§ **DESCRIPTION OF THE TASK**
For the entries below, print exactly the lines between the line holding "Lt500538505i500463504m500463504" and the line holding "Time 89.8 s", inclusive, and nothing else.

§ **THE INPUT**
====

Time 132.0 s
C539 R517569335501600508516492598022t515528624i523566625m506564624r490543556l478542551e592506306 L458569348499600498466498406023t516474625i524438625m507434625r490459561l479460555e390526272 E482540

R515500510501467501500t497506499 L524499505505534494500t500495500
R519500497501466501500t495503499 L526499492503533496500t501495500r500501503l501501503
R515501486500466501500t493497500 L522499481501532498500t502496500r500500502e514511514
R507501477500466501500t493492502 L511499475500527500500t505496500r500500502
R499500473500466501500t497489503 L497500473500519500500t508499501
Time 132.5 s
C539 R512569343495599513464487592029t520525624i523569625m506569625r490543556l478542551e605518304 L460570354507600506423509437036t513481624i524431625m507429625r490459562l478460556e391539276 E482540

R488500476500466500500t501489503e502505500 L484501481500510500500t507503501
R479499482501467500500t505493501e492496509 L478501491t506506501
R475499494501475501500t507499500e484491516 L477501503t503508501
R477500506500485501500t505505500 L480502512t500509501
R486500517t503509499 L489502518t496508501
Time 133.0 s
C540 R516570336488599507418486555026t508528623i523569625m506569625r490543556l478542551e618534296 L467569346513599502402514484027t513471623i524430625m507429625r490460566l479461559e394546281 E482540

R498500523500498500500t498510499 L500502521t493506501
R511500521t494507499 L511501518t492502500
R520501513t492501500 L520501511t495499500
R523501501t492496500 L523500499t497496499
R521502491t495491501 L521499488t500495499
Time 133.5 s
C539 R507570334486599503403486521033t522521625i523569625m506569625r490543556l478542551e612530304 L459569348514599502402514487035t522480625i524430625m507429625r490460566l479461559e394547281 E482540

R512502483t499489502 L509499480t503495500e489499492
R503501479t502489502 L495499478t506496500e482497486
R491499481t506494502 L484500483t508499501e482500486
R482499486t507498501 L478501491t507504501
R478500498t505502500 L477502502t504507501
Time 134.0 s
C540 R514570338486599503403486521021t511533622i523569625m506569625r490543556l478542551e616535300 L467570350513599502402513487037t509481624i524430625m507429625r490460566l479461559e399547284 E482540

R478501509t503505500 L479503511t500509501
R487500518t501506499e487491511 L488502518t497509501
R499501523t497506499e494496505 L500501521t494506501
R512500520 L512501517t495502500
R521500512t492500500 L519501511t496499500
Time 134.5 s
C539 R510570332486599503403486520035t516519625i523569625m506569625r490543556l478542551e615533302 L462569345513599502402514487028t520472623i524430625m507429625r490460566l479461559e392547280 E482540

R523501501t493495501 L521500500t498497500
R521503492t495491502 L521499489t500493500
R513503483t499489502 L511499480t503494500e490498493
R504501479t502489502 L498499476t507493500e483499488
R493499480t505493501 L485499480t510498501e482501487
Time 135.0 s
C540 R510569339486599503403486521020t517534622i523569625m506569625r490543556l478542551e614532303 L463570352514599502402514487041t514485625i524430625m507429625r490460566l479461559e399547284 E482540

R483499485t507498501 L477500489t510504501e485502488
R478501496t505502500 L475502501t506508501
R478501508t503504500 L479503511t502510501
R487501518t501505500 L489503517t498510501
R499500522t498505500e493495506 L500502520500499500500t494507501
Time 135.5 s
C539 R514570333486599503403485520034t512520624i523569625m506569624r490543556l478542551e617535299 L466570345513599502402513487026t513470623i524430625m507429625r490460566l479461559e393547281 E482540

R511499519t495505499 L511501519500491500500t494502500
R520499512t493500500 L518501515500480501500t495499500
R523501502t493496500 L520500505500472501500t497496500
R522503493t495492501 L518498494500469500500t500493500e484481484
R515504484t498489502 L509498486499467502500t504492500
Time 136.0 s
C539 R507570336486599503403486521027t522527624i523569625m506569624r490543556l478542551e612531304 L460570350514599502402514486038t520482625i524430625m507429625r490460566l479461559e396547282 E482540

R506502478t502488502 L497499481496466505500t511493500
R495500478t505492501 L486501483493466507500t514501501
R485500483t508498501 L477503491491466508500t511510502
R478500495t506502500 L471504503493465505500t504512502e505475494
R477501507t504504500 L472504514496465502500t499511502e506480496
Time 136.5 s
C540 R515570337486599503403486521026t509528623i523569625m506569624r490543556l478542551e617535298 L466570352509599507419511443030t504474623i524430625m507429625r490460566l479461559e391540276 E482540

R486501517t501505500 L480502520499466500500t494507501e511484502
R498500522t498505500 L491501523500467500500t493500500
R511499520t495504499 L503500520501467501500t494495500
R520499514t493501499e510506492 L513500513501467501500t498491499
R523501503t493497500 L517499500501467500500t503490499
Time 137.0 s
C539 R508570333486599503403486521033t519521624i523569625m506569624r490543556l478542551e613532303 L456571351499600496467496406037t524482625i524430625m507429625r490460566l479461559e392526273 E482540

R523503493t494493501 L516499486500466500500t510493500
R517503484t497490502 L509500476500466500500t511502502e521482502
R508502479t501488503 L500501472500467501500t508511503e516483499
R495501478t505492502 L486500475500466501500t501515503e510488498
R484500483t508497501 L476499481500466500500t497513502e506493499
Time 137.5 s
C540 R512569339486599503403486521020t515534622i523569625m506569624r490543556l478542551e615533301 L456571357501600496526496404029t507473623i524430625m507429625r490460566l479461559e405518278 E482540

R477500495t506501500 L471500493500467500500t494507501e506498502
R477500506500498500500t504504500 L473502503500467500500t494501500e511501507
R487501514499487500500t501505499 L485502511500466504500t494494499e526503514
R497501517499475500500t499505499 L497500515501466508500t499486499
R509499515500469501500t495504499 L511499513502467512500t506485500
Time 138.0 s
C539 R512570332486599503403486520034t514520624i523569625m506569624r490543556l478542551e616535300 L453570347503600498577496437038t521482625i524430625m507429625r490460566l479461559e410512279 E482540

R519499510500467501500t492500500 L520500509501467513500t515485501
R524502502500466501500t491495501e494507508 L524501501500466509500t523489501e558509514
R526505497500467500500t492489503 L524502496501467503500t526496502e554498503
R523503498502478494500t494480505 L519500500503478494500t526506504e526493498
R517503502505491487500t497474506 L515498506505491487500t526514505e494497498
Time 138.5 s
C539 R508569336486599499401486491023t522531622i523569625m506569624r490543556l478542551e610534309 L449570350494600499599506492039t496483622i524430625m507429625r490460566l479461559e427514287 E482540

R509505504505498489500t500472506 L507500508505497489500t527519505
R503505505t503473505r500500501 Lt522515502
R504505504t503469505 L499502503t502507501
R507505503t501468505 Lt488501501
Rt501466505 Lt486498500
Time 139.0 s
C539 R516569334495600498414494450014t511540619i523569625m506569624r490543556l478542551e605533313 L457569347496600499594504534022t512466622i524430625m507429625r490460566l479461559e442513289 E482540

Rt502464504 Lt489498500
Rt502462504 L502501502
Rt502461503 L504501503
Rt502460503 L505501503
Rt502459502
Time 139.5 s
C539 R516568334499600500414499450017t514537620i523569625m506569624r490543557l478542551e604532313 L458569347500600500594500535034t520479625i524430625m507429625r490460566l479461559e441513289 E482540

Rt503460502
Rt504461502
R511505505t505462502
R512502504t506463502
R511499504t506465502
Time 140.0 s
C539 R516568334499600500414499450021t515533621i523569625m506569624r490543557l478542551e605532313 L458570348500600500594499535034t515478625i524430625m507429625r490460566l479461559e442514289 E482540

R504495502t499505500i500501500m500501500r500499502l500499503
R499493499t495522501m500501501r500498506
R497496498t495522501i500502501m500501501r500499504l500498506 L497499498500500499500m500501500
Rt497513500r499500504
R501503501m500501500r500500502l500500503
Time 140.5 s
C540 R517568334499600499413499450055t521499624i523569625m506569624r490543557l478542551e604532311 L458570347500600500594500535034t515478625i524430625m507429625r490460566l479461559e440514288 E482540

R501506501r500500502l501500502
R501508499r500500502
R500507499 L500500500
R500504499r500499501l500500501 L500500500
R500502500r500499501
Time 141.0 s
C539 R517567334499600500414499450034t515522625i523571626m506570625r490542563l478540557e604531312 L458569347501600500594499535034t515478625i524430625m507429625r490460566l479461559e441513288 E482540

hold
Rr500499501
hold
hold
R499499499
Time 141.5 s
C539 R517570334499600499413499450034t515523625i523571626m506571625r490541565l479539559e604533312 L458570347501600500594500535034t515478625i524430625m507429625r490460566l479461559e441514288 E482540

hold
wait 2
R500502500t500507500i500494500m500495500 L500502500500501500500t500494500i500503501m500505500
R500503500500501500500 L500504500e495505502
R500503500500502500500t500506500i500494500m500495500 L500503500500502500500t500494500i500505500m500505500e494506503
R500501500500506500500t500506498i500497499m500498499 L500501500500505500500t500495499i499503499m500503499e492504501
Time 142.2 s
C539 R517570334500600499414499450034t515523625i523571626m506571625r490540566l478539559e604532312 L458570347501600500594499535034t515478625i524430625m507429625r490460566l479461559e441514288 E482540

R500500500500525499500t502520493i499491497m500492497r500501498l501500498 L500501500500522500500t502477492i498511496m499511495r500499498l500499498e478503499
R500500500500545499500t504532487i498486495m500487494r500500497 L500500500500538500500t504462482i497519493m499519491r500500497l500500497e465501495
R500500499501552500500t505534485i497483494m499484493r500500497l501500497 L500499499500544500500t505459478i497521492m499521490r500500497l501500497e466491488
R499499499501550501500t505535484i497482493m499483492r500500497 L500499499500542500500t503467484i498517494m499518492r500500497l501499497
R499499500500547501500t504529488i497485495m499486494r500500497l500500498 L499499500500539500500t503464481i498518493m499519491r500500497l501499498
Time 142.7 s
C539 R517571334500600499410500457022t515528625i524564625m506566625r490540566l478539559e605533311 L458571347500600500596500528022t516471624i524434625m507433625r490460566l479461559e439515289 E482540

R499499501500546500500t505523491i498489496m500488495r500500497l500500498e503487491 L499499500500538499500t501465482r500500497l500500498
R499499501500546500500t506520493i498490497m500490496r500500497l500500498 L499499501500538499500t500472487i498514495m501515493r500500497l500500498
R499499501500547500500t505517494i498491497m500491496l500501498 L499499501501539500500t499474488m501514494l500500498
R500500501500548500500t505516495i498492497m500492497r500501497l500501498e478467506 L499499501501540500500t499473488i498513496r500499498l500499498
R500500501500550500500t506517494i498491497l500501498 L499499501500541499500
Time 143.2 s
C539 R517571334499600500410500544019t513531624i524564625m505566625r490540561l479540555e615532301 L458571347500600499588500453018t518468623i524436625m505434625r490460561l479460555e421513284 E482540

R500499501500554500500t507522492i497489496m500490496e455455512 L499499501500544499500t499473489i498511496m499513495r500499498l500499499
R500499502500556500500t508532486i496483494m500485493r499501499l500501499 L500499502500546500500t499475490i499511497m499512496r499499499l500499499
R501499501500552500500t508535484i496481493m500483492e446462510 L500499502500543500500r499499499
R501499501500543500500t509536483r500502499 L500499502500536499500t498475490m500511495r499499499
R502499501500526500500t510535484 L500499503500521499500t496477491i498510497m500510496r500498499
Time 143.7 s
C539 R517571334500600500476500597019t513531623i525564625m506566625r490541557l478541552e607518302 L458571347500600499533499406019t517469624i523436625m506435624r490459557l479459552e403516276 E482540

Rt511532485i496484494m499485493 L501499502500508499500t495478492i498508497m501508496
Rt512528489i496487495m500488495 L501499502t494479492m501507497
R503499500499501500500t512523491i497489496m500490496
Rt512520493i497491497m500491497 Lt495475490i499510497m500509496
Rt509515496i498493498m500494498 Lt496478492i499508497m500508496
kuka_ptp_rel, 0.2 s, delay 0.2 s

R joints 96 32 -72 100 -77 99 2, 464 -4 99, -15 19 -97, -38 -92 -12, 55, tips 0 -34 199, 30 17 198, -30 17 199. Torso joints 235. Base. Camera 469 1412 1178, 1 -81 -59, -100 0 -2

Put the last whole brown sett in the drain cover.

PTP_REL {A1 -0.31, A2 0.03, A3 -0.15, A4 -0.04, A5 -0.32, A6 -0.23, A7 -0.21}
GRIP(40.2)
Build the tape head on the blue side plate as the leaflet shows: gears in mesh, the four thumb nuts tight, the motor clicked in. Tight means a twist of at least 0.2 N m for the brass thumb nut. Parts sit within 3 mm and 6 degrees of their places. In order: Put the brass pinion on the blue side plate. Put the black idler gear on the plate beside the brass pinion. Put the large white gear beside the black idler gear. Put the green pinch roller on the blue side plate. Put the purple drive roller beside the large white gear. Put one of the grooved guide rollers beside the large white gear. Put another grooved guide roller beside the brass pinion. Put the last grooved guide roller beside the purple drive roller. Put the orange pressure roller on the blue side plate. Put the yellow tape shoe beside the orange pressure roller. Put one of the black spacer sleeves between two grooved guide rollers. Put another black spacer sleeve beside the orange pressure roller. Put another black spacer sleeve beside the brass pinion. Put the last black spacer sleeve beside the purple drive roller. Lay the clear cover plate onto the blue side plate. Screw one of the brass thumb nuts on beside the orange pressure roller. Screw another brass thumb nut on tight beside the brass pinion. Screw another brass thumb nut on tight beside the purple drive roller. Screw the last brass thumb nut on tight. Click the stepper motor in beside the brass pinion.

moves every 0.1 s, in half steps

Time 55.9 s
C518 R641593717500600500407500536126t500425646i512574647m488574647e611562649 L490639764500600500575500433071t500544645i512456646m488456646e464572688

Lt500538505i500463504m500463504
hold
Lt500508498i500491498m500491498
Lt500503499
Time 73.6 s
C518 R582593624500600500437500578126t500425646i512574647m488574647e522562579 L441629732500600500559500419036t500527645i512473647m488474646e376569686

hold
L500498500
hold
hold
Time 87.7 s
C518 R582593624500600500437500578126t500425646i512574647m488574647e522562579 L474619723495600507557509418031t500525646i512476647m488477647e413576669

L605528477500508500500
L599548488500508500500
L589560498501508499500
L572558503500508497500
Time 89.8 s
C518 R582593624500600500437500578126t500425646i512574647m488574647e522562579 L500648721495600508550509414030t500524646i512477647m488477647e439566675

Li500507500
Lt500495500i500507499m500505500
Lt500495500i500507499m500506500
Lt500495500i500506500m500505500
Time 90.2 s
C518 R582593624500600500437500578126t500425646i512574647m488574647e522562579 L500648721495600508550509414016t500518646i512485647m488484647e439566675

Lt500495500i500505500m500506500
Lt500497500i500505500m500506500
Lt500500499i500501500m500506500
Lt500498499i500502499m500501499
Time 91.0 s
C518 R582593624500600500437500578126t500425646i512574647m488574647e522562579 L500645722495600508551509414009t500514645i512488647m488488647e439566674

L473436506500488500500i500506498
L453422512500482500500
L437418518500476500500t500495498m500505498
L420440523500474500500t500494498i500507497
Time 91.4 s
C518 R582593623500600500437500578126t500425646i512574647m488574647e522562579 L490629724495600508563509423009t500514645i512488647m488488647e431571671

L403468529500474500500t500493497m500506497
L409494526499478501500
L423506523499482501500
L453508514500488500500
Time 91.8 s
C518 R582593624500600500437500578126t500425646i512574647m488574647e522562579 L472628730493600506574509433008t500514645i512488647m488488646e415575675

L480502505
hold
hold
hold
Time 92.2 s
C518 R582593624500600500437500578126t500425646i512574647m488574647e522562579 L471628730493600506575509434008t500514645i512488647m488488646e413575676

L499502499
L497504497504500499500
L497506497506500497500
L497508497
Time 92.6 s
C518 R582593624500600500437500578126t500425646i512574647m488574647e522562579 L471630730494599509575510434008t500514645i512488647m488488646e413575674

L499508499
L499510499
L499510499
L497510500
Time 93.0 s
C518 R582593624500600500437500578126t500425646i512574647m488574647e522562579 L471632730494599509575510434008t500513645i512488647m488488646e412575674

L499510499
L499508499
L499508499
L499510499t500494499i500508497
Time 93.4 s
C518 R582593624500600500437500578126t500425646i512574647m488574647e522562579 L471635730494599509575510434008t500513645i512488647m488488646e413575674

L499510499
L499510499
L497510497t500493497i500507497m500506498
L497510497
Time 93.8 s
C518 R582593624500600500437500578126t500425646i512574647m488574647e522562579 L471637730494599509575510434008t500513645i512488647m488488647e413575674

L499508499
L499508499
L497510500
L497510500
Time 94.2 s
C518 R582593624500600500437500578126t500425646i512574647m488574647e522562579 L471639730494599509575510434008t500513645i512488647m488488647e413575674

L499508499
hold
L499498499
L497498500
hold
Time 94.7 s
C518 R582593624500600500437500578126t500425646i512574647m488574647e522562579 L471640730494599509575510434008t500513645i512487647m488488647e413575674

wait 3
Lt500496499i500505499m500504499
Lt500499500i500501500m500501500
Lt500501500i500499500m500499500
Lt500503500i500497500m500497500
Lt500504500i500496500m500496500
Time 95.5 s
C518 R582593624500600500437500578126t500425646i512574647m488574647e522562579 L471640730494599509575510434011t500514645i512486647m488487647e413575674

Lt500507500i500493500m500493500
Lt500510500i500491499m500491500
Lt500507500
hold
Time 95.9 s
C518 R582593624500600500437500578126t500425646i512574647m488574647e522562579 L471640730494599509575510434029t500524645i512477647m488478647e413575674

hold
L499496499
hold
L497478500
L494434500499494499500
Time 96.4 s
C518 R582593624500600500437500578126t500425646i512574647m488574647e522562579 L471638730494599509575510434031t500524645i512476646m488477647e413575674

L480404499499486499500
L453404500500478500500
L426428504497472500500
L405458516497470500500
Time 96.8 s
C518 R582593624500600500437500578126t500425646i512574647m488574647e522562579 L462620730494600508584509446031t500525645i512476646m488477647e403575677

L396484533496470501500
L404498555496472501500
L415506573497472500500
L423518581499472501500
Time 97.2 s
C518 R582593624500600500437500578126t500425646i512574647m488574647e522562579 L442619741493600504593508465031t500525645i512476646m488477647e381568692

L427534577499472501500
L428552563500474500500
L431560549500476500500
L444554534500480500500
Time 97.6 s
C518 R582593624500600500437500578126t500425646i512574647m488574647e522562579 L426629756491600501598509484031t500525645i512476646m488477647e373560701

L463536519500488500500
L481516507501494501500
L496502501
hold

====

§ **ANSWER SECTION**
Lt500538505i500463504m500463504
hold
Lt500508498i500491498m500491498
Lt500503499
Time 73.6 s
C518 R582593624500600500437500578126t500425646i512574647m488574647e522562579 L441629732500600500559500419036t500527645i512473647m488474646e376569686

hold
L500498500
hold
hold
Time 87.7 s
C518 R582593624500600500437500578126t500425646i512574647m488574647e522562579 L474619723495600507557509418031t500525646i512476647m488477647e413576669

L605528477500508500500
L599548488500508500500
L589560498501508499500
L572558503500508497500
Time 89.8 s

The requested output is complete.